Mezuniyet törenine ailesiyle birlikte katılan Hacı Sulak, 1969 yılında Ankara Yüksek Öğretmen Okulu mezunu olduğunu belirterek, aynı zamanda Fen Fakültesi Matematik Bölümü mezunu olduğunu söyledi. 1969 yılında göreve başladığını ifade eden Hacı Sulak, “1970’den itibaren yüksekokullarda ve üniversitede devam ettim. 1976’ya kadar Balıkesir Necatibey Eğitim Enstitüsünde hem matematik öğretmeni, hem de çeşitli idari görevlerde bulundum. 1976-1978 arasında Eskişehir Eğitim Enstitü Müdürlüğünü yaptım. Daha sonra o zamanki adıyla Konya Selçuk Eğitim Enstitüsüne nakil oldum. Çok kısa bir dönem lisede öğretmenlik yaptım. 1980’den itibaren Eğitim Fakültesinin her kademesinde idareci, ana bilim dalı başkanlığı, bölüm başkanlığı, fakülte yönetim kurulu üyeliği ve son 8 sene de öğrenci işlerinden sorumlu dekan yardımcısı olarak çalıştım. 9 Şubat 2014 yılında ise emekli oldum” dedi.
“ÖZEL ÜNİVERSİTEYE GİTMEYİ DÜŞÜNMEDİM VE ARTIK 45 YILLIK HOCALIK YETER DEDİM, NOKTAYI KOYDUM"Meslek hayatının oldukça yoğun geçtiğini de dile getiren Hacı Sulak, “Bu yoğunluktan sonra emekliye çıkınca bir meşgale bulmam lazımdı. Özel üniversiteye gitmeyi düşünmedim ve artık 45 yıllık hocalık yeter dedim, noktayı koydum. 1974 yılında da Ankara Üniversitesi Hukuk Fakültesi sınavlarına girmiştim orayı kazanmıştım. Yoğun meslek hayatımızdan dolayı oraya devam etme imkanımız olmamıştı. Tam emekli olacağım zaman bu af kanunu denk geldi ve Ankara Hukuk Fakültesi’ne kaydımı yaptırdım. Son çıkan kanunla birlikte Konya’ya naklettim. Tam öğrenci olarak başka işle meşgul olmadan devam ediyorum. Halimden memnunum. Hem beni boşluğa düşürmemiş oldu, hem de çok geniş şeyler öğrendim, yeni tecrübeler kazandım” diye konuştu.

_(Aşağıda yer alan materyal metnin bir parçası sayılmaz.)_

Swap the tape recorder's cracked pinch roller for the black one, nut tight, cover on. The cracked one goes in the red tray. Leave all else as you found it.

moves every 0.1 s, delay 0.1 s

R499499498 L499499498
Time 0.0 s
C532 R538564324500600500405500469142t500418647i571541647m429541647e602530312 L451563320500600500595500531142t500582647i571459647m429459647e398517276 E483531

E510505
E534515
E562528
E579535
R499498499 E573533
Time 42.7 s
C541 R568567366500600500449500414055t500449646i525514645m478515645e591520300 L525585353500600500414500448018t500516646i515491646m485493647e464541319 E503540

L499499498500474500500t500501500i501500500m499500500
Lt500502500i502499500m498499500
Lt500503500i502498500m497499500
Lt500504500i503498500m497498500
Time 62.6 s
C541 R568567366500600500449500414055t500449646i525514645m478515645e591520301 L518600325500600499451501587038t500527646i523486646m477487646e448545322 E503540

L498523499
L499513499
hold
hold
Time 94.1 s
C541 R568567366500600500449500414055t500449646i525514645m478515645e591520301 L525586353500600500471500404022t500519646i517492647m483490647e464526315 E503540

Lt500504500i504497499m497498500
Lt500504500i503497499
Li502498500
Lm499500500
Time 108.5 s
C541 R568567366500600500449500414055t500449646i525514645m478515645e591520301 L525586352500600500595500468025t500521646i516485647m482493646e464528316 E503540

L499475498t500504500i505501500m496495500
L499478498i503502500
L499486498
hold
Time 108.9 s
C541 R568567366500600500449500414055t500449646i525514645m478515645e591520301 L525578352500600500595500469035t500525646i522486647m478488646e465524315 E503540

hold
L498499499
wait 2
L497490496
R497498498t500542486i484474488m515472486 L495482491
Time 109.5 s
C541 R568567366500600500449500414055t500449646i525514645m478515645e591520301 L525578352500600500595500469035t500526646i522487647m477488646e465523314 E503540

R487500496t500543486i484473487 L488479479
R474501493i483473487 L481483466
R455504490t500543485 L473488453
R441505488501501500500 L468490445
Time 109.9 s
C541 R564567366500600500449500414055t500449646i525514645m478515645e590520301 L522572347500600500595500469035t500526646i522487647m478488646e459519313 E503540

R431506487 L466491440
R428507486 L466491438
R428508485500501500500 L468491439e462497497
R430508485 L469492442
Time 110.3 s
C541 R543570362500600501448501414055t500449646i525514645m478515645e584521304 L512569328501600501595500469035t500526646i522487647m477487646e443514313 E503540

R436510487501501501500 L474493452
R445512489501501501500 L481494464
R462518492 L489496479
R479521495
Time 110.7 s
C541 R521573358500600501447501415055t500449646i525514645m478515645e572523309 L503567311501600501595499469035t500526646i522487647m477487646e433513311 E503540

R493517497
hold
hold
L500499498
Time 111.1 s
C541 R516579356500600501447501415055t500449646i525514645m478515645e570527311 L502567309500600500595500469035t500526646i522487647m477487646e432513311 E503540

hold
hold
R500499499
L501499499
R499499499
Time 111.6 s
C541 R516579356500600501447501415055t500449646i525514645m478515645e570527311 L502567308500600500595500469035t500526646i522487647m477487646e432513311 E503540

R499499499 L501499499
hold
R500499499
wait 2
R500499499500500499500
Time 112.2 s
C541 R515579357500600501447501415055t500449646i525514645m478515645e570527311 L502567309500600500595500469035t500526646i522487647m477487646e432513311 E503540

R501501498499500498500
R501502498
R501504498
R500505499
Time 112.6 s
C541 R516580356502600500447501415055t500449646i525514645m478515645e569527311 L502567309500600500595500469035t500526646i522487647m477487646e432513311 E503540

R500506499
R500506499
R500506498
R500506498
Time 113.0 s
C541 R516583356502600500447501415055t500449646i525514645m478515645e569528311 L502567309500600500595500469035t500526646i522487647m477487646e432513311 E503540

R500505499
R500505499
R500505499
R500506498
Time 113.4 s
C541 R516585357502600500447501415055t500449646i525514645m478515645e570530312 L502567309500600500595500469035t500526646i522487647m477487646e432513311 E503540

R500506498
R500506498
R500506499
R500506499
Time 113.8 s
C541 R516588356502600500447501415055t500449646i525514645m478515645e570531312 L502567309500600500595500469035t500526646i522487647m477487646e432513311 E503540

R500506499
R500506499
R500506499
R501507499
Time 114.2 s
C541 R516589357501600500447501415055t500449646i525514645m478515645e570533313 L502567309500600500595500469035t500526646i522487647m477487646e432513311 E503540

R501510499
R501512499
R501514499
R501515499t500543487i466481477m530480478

“BEN ÖĞRENCİ STATÜSÜNÜN DIŞINA ASLA ÇIKMADIM, ASLA HOCALIK ROLÜNE GİRMEDİM"Meslek hayatında da öğrencilerle iletişimi iyi olan bir hoca olduğunu vurgulayan Hacı Sulak, “Hem ben öyle zannediyorum, hem de öğrencilerimin kanaati o. İtiraf etmeliyim ki Hukuk Fakültesi’ne başlarken çok büyük yaş farkı öğrenciler arasında olacağım, acaba diyalog da bir sıkıntı olur mu diye endişeliydim. 4 yılın sonunda öğrenci arkadaşlarımla çok güzel diyaloglar içerisinde olduk. Ben öğrenci statüsünün dışına asla çıkmadım, asla hocalık rolüne girmedim. Öğrenci şapkamı esas aldım. Arkadaşlarımın anlayışıyla çok iyi bir diyaloğumuz var. Başlarken hepsinin amcasıydım ama sonunda hepsinin hocasıyım. Hepsini çok seviyorum. Öğrencilerimizle yardımlaşmamız iyi. Not alışverişlerimiz iyi. Ben memnunum” şeklinde konuştu.
“EŞİMİN HER ZAMAN BANA DESTEĞİ OLDU"Bu durumu ailesinin çok iyi karşıladığını aktaran Hacı Sulak, “Eşimin her zaman bana desteği oldu. Bu 4 yılda gerçekten yoğun çalışmamız gerekiyordu. Hukuk Fakültesi yoğun bir yer. Şimdi bu 4 yılda kendi hayatında fedakarlık yaptı. Gezmeye, ziyarete gitmedi. Ziyaretçi kabul etmedi ve bana hizmet etti. Ben de hakkını verdiğimi zannediyorum. Doktoramı da 46 yaşında bitirdim. Onun için hakikaten okumanın yaşı yok. Yaştan dolayı ister istemez akılda tutma biraz zayıflıyor ama onu da tecrübeyle kapatıyoruz" dedi.